SAN DIEGO - Uh-oh! Katy Perry's born-again minister parents were in the house. How would pop's new poster child for sexual experimentation deal with it?
As usual, she went straight to the point. After her second song at the sold-out House of Blues, she announced: "I'm so nervous. My parents are in the audience tonight. God bless them. They made me."
She explained how her parents didn't allow boys -- or sugar -- during her pre-teen years. Then Perry, still proudly naughty at age 24, confessed about her forbidden first crush: a boy at a Christian ice-skating night when she was 12.
The decade's most colorful and refreshing American pop star with the No. 1 hits "I Kissed a Girl" and "Hot N Cold," Perry oozes unabashed bubble-gum fun while provocatively pushing buttons.
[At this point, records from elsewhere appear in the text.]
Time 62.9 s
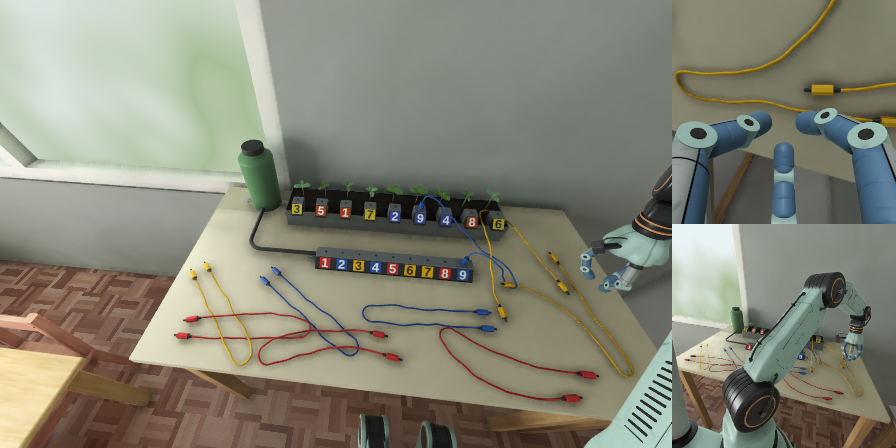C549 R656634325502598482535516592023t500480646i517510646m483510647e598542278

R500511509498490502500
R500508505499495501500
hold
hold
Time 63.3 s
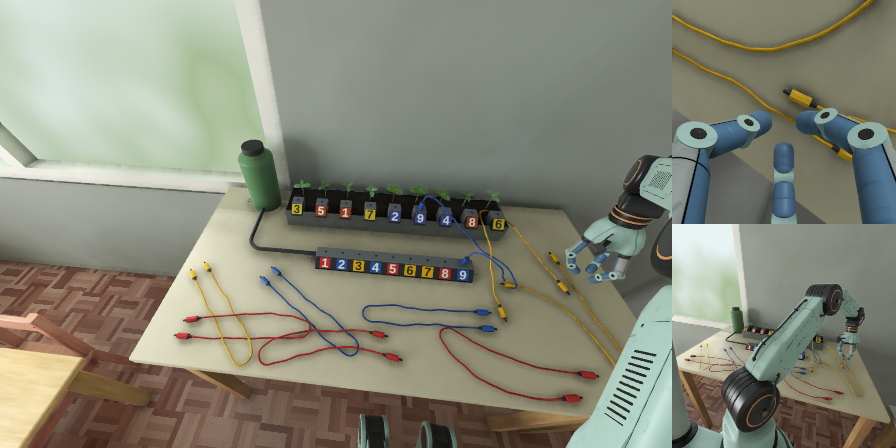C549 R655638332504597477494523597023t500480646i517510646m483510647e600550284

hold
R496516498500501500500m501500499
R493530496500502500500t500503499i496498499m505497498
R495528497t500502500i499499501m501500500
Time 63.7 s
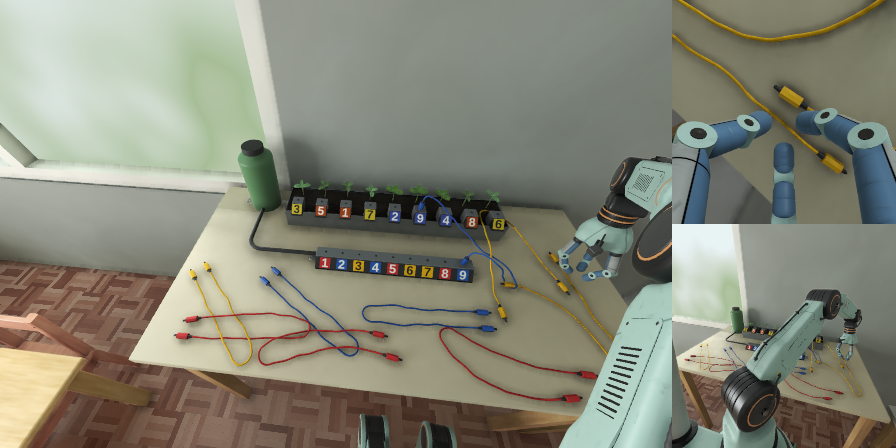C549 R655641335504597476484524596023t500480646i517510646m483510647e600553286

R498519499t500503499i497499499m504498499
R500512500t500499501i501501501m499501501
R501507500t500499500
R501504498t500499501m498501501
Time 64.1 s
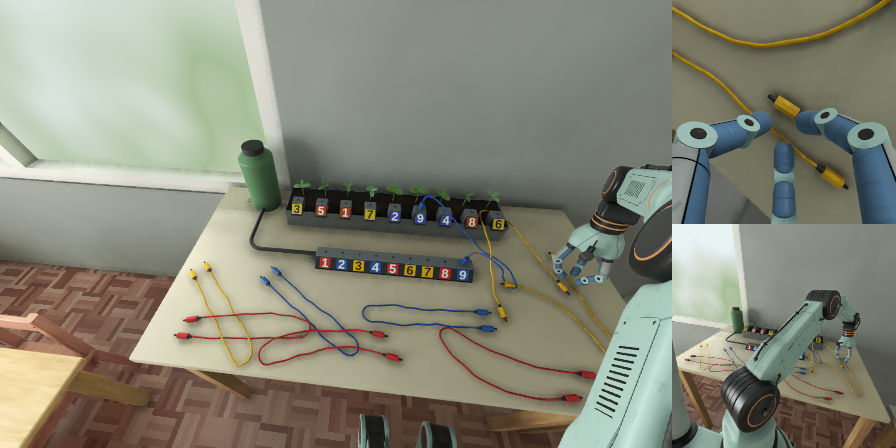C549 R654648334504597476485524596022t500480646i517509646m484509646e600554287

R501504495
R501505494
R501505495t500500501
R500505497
She's been called the new Madonna, the next Gwen Stefani, even "the love child of Zooey Deschanel and an anime character."
Perry is famous for having no filter when she speaks, though she felt compelled to apologize last year after describing herself as a "skinnier Lily Allen." After her San Diego show, she pulled up her skirt for a male reporter to show the bruises on her leg from four hours of dance rehearsal for that weekend's Grammy Awards. But she did censor herself a bit for her parents' sake.
"Usually, I kiss a girl after every single show," she said. "Tonight I made sure it was on the cheek. Plus, I didn't know if the girl was over 18, and I didn't want to get into that kind of mess." She giggled girlishly. "My parents liked it. They fully love and support me."
Without prompting, Perry confessed that it wasn't her best performance. "Tonight I was, like, 85 percent. But I also started dancing today at 11 [a.m.] for four hours for the Grammys, and I also was stuck in a car for four hours driving," she said as midnight approached, along with a 5:30 a.m. radio interview with Ryan Seacrest in Los Angeles, where she lives. "So I definitely work. It's a lot of iced Sprites on your kneecaps after your show. But this is awesome."
When Perry told her mom about the exhausting day of Grammy choreography, "she was like, 'Oh, yeah. I remember when I was dancing on the stage at the Fillmore with Jim Morrison and the Doors.' I'm like, 'Mother! I've never heard that story.' And she was like, 'That was B.C.' She likes to say B.C. -- before Christ. Omigod, my parents are ridiculous. I'm going to turn into them, I'm sure. In some shape. We always do. We always dread it."